IO.select([@client])
retry
rescue EOFError
$STDOUT.puts "-" * 50
puts "request data is #{buffer}"
$STDOUT.puts "-" * 50
break
end
end
puts "returning buffer"
buffer
end
However the code works perfectly if the I use a simple gets
instead of read
or read_nonblock
or if replace the IO.select([@client])
with a break
.
Here is when the code works and returns the response. The reason I intend to use read_nonblock is unicorn uses an equivalent using the kgio library which implements a non_blocking read.
def gets
@client.gets
end
The entire code is pasted next.
module Server
class Prefork
# line break
CRLF = "\r\n"
# number of workers process to fork
CONCURRENCY = 4
# size of each non_blocking read
READ_CHUNK = 1024
$STDOUT = STDOUT
$STDOUT.sync
# creates a control socket which listens to port 9799
def initialize(port = 21)
@control_socket = TCPServer.new(9799)
puts "Starting server..."
trap(:INT) {
exit
}
end
# Reads a file using IO.read_nonblock
# Returns end of file when using get but doesn't seem to return
# while using read_nonblock or readpartial
def gets
buffer = ""
i =0
loop do
puts "loop #{i}"
i += 1
begin
buffer << @client.read_nonblock(READ_CHUNK)

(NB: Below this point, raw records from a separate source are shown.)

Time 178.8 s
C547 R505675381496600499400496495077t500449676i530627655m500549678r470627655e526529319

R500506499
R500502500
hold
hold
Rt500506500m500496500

puts "buffer is #{buffer}"
rescue Errno::EAGAIN => e
puts "#{e.message}"
puts "#{e.backtrace}"
IO.select([@client])
retry
rescue EOFError
$STDOUT.puts "-" * 50
puts "request data is #{buffer}"
$STDOUT.puts "-" * 50
break
end
end
puts "returning buffer"
buffer
end
# responds with the data and closes the connection
def respond(data)
puts "request 2 Data is #{data.inspect}"
status, headers, body = data
puts "message is #{body}"
buffer = "HTTP/1.1 #{status}\r\n" \
"Date: #{Time.now.utc}\r\n" \
"Status: #{status}\r\n" \
"Connection: close\r\n"
headers.each {|key, value| buffer << "#{key}: #{value}\r\n"}
@client.write(buffer << CRLF)
body.each {|chunk| @client.write(chunk)}
ensure
$STDOUT.puts "*" * 50
$STDOUT.puts "Closing..."
@client.respond_to?(:close) and @client.close
end
# The main method which triggers the creation of workers processes
# The workers processes all wait to accept the socket on the same
# control socket allowing the kernel to do the load balancing.
#
# Working with a dummy rack app which returns a simple text message
# hence the config.ru file read.
def run
# copied from unicorn-4.2.1
# refer unicorn.rb and lib/unicorn/http_server.rb
raw_data = File.read("config.ru")
app = "::Rack::Builder.new {\n#{raw_data}\n}.to_app"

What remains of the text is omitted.